Actual GPU spend across the 9 Phase D pod manifests (7 short failures averaging ~$0.05-0.20 each + 2 successful ~6-min training fires at ~$0.18 each): $1.34, well under the ADR-060 $5-7 expected envelope. Cumulative project spend: $9.92 / ADR-020 $200 hard cap.

Consequences

  • ADR-060 immutability preserved: this narrow renaming-only supersession captures the release-slot shift without rewriting ADR-060’s body text. Future readers cross-reference ADR-060 -> ADR-063 to understand why “v1.1.1 execution” actually landed at v1.1.2.

  • Methodology lock honored: the executed ablation matches every ADR-060 constraint (microsoft/deberta-v3-base; fold 0; seed 42; 2 epochs; 2 truncation strategies; full 5-slice OOD; ablation appendix; not a 6th rung). No methodology drift.

  • Publishable null result: the per-strategy headline directly resolves the long-context-vs-backbone-dominance question that motivated NEXT_STEPS §1.10 and the v1.1.x carryforward. The ModernBERT-vs-DeBERTa headline-ladder gap (per RESULTS §1) is attributed to backbone architecture, not context window. The reviewer can now read the ablation appendix in RESULTS §1B and conclude: “ModernBERT’s 8192-token window did not help on this slate; the win is backbone-architectural.”

  • Deferred Phase E artifacts: RESULTS §1B + WRITEUP §9.2 + library_imports.md inventory entries + SUBMISSION_AUDIT regeneration defer to a follow-up patch after the in-flight doc agent’s ADR-062 commit stabilises. The deferral is documented here + in 898fae5 + 61a09c9 commit messages so the audit trail is complete even before the doc artifacts land.

  • Library-first preserved: src/inference/windowed.py uses HF tokenizer’s native sliding-window protocol; no hand-rolled window-stride arithmetic. Reuses softmax_cast.softmax_fp32 (ADR-019 numerical stability). The chunk-and-average pattern is project-internal infrastructure (specific to the ModernBERT-vs-DeBERTa-v3 confound control), not a generic eval-toolkit primitive; no upstream MR filed.
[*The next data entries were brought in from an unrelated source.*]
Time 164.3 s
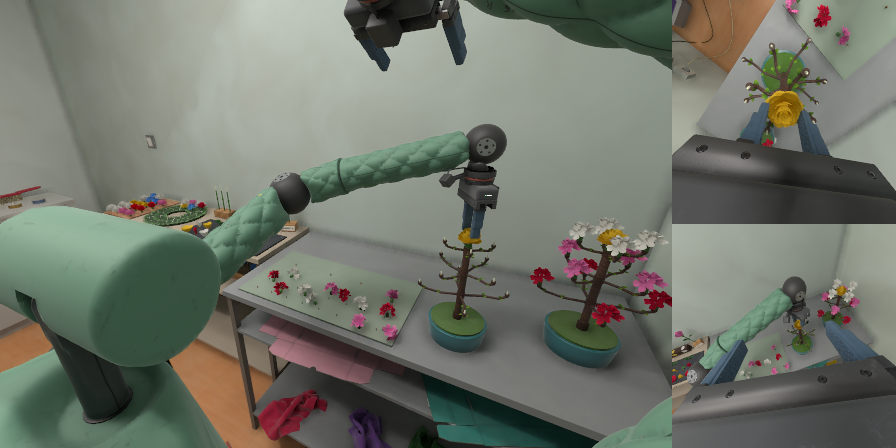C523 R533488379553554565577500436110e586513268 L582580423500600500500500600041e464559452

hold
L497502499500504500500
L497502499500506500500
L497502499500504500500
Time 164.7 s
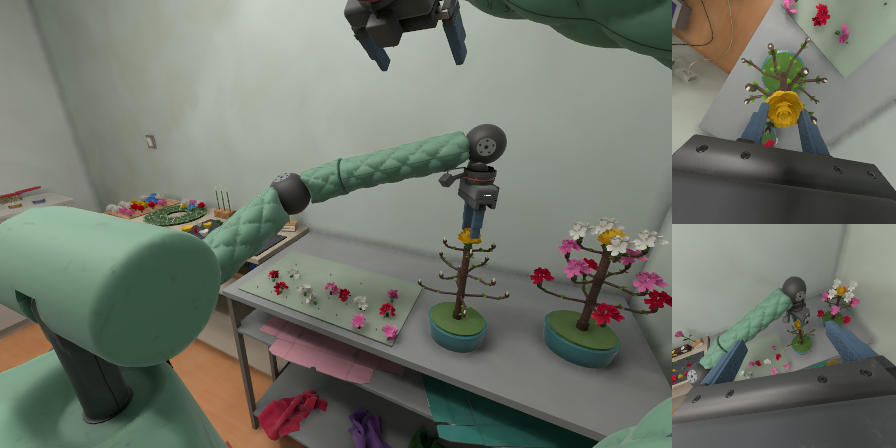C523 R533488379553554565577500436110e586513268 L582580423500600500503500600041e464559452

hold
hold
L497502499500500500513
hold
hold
  • No methodology drift: the bf16 -> fp32 switch was a numerical- stability fix (DeBERTa-v3 + bf16 produces NaN gradients), not a methodology change. ADR-060 did not constrain the precision; the fp32 choice was made via the YAML’s training.bf16: false flag, with build_training_args honoring the override per a backward- compatible plumbing change that preserves ADR-019 ModernBERT bf16 default.

Linked ADRs

  • Referenced:
    • ADR-060 — methodology lock; this ADR carries forward its execution landing condition to v1.1.2 (narrow renaming-only).
    • ADR-061 — consumed the v1.1.1 slot that ADR-060 had body-text-named for DeBERTa execution.
    • ADR-006 — single-class slice handling (AUROC nan-guard).
    • ADR-019 — bf16 + lr=1e-4 default; this ADR’s build_training_args plumbing change preserves ADR-019 ModernBERT defaults while allowing DeBERTa fp32 overrides via YAML.
    • ADR-020 — cost envelope ($25 per-job soft cap honored; $1.34 actual).
    • ADR-059 — runpod-deploy v0.8.4 lifecycle.on_success: recycle (the warm-pod 2-fire shape this ADR consumed).
  • Source: v1.1.2 execution session per transcripts/2026-05-19__v1-1-2-deberta-execution.md (private; emailed at submission).

Transcript

transcripts/2026-05-19__v1-1-2-deberta-execution.md — captures the full A-D sub-phase walkthrough including the 7-commit fix-cycle diagnosis + the load-bearing FUSE + fp32 fixes.